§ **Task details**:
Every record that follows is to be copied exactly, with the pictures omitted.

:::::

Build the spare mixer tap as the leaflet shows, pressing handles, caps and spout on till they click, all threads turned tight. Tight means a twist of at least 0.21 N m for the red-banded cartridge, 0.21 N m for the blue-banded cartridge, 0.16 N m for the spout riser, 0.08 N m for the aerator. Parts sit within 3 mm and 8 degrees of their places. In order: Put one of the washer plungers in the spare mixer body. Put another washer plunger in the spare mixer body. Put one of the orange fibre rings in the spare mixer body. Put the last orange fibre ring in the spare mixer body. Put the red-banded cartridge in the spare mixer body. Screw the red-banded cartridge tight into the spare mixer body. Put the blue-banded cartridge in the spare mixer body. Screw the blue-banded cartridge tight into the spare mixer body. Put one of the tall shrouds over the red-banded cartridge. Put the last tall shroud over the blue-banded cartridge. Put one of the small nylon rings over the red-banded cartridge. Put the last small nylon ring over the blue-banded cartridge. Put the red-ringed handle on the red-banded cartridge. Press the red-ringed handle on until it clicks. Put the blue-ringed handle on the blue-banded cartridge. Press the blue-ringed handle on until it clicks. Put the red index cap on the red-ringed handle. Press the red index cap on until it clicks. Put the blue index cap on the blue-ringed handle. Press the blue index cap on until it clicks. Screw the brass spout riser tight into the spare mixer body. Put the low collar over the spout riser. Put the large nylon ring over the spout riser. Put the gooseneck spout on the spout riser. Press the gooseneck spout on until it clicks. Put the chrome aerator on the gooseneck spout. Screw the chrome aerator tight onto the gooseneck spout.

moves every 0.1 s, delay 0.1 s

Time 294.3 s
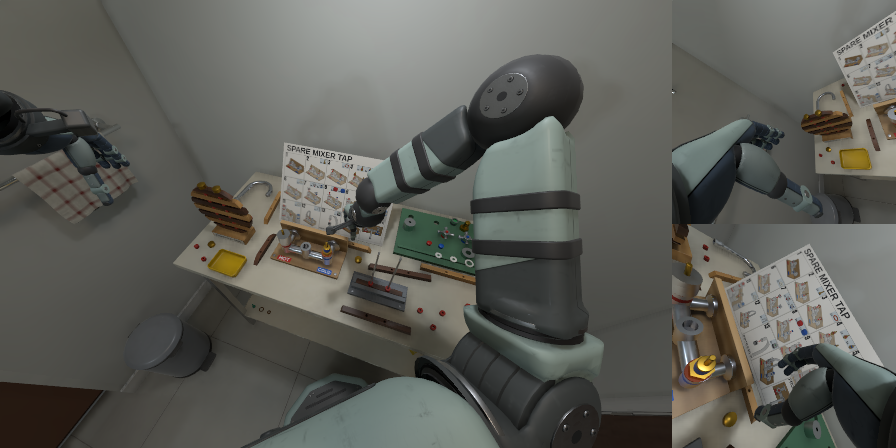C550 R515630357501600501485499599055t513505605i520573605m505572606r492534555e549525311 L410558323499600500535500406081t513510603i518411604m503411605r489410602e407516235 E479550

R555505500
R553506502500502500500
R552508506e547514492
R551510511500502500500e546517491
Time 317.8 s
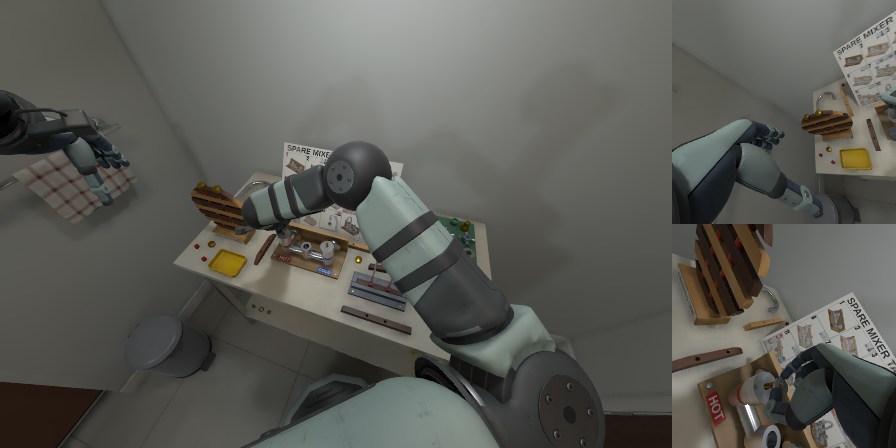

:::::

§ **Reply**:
Build the spare mixer tap as the leaflet shows, pressing handles, caps and spout on till they click, all threads turned tight. Tight means a twist of at least 0.21 N m for the red-banded cartridge, 0.21 N m for the blue-banded cartridge, 0.16 N m for the spout riser, 0.08 N m for the aerator. Parts sit within 3 mm and 8 degrees of their places. In order: Put one of the washer plungers in the spare mixer body. Put another washer plunger in the spare mixer body. Put one of the orange fibre rings in the spare mixer body. Put the last orange fibre ring in the spare mixer body. Put the red-banded cartridge in the spare mixer body. Screw the red-banded cartridge tight into the spare mixer body. Put the blue-banded cartridge in the spare mixer body. Screw the blue-banded cartridge tight into the spare mixer body. Put one of the tall shrouds over the red-banded cartridge. Put the last tall shroud over the blue-banded cartridge. Put one of the small nylon rings over the red-banded cartridge. Put the last small nylon ring over the blue-banded cartridge. Put the red-ringed handle on the red-banded cartridge. Press the red-ringed handle on until it clicks. Put the blue-ringed handle on the blue-banded cartridge. Press the blue-ringed handle on until it clicks. Put the red index cap on the red-ringed handle. Press the red index cap on until it clicks. Put the blue index cap on the blue-ringed handle. Press the blue index cap on until it clicks. Screw the brass spout riser tight into the spare mixer body. Put the low collar over the spout riser. Put the large nylon ring over the spout riser. Put the gooseneck spout on the spout riser. Press the gooseneck spout on until it clicks. Put the chrome aerator on the gooseneck spout. Screw the chrome aerator tight onto the gooseneck spout.

moves every 0.1 s, delay 0.1 s

Time 294.3 s
C550 R515630357501600501485499599055t513505605i520573605m505572606r492534555e549525311 L410558323499600500535500406081t513510603i518411604m503411605r489410602e407516235 E479550

R555505500
R553506502500502500500
R552508506e547514492
R551510511500502500500e546517491
Time 317.8 s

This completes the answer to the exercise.